Multiscale Framework for Bioclimatic Adaptation: Quantifying the Passive Performance of High-Mass Vernacular Heritage

As global climate volatility intensifies, the built environment requires passive capacity to decouple habitability from external extremes. While vernacular architecture is a cited bioclimatic model, research often lacks long-term quantitative validation. This study addresses this gap through a multiscale framework applied to Montesinho Natural Park, Portugal.
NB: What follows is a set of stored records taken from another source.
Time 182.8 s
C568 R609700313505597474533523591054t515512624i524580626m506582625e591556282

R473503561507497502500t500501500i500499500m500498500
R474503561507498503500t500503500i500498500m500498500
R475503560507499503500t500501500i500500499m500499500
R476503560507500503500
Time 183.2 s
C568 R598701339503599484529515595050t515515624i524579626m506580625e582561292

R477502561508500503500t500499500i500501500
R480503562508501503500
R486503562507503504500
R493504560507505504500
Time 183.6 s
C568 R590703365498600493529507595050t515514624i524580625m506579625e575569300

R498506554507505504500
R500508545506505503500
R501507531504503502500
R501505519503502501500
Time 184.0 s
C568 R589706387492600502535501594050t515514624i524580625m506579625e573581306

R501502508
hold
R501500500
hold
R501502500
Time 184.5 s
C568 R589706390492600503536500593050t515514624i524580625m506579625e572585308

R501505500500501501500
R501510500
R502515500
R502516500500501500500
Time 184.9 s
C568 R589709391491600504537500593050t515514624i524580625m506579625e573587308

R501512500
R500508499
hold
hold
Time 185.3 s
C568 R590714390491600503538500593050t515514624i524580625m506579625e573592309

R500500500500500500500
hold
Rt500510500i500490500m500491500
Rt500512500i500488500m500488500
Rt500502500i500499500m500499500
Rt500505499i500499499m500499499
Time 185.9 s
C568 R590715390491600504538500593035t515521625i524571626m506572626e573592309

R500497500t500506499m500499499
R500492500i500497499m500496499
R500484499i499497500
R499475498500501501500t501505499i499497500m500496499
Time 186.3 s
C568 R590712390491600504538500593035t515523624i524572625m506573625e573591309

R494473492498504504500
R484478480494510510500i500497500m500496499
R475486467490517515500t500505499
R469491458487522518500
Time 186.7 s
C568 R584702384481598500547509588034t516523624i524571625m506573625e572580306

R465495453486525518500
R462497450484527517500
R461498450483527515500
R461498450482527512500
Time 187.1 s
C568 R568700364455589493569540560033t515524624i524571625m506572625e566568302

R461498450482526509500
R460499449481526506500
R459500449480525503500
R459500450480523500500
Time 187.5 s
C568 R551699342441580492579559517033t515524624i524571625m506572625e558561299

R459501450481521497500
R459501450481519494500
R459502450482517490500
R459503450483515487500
Integrating a typological survey with a one-year in situ monitoring campaign (2024–2025), the study utilises Python-based data processing to calculate statistical cross-correlations and benchmarks thermal resilience against the Portuguese Adaptive Comfort Model. Results substantiate a “Hierarchy of Filtration”: (1) Geological Scale: Location correlates statistically with lithological availability; (2) Settlement Scale: Topographical shielding suppresses the Diurnal Temperature Range (DTR) by 20.5%; (3) Envelope Scale: Traditional Stone-on-Earth assemblies exhibit a 16.5 h thermal lag, while vertical functional stratification dampens 47% of external annual temperature extremes. The study concludes that retrofitting must shift to “Balancing Inertia and Connectivity”. This approach mitigates the ‘maladaptation’ risks observed in modern lightweight interventions, providing an empirical template for passive thermal resilience applicable to resilient urban design in a warming climate.